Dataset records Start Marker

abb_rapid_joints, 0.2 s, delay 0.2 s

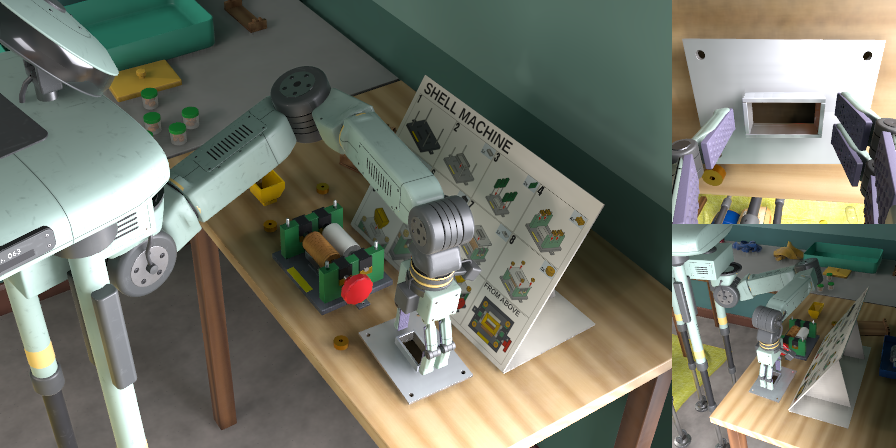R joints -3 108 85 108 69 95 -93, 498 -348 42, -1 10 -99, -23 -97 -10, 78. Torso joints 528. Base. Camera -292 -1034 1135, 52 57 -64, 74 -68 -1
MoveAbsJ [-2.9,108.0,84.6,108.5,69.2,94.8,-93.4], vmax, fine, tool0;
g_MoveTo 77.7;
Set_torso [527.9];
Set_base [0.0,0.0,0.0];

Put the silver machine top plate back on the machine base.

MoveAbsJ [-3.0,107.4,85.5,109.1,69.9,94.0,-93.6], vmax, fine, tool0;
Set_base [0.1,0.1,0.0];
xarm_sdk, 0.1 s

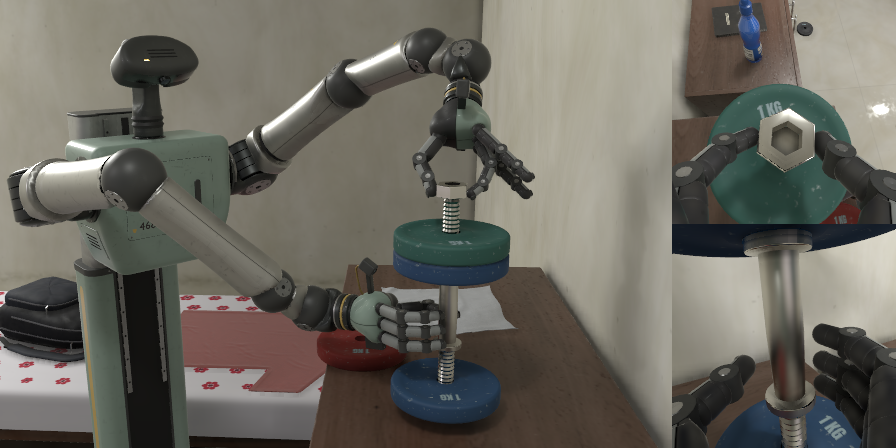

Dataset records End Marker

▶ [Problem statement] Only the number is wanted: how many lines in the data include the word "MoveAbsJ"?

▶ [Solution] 2